No me importaba el sufrimiento de la Pequeña Rosa, más allá del horrible regocijo que ella tenía. Sólo deseaba terminar la conversación.

—Arwa necesita empacar su huso, si es que vas a expulsarla de aquí —dije con la más fría voz que tuve.

—Lo pondré en el canasto con las demás herramientas de hilar —dijo. Se quedó sin aliento.

Me obligué a mirar a mi madre a los ojos. Sus ojos estaban anegados en lágrimas, como si sintiera un gran pesar por vernos partir, como si no hubiera desestimado casualmente a ese niño que era como mi hermano de corazón. La ira llenaba mi pecho, aplastando los pulmones de la misma forma en que la Pequeña Rosa había aplastado los de mi madre.

No entendía. No comprendía cómo una mujer tan débil podía tener una voluntad de hierro. No comprendía por qué ella mantenía tanto poder sobre el padre de Saoud, sobre el campamento del cruce de caminos. Sobre mí. No comprendía a mi madre en absoluto. Pero la amaba, así que fui a reunir mis cosas.

tres

Tariq, Arwa y yo formábamos un grupo extraño en medio del camino. Mi madre se esforzó en mantenerse en pie a la entrada de su tienda mientras nos alejamos. Era lo más lejos que había caminado desde hacía algún tiempo. Intenté no pensar en la posibilidad de que ella pudiera morir antes de que volviéramos. Saoud no nos vio partir, lo enviaron a cazar en la madrugada mientras nos despedíamos de mi madre. Yo estaba furioso, y pude ver que Tariq y Arwa estaban igualmente molestos. Al menos estuvo con nosotros mientras empacamos y urdimos los planes que pudimos. Intenté no pensar en perderlo.
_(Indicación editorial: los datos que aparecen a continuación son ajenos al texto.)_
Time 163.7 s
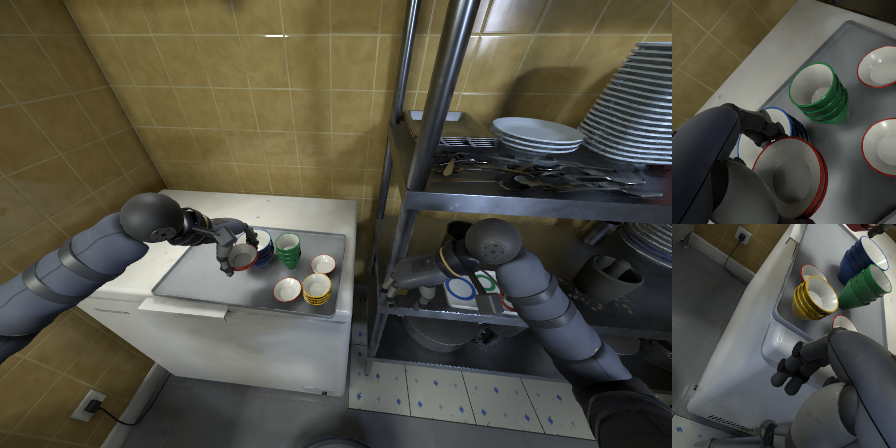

No llevamos una carreta con nosotros. Aunque hubiéramos tenido un buey que la jalara, no contábamos con los medios para alimentar a la criatura. En las llanuras de Qamih había pasto en abundancia, pero también bosques inmensos y planicies de arcilla que se alargaban más allá de la mirada. Así que nos fuimos a pie, llevamos lo que pudimos y rezamos porque a lo largo del camino hiciera buen tiempo. Tariq fue quien rezó más. Arwa estaba lo bastante contenta para pronunciar las palabras, y muy entusiasmada para creer que alguien las había escuchado, pero desde hacía mucho que mi fe en ese tipo de cosas había menguado. Tariq, sin embargo, creía con la convicción de alguien que ha visto el mundo y que a pesar de todo elige la fe.

En las faldas de las Montañas de Hierro avanzamos con soltura. Casi todo el camino era cuesta abajo y Tariq tenía muchas posibilidades de cazar animales con su conocimiento de trampas. El padre de Saoud nos había mostrado cómo hacerlas antes de enseñarnos a combatir con báculo. Deben ser capaces de alimentarse antes de poder defenderse, había dicho. Recuerdo que en ese entonces había pensado que era ridículo, ¿qué bien hacía comer en campo libre si uno era vulnerable ante cualquier enemigo?, pero ahora me alegraba que al menos Tariq recordara sus lecciones.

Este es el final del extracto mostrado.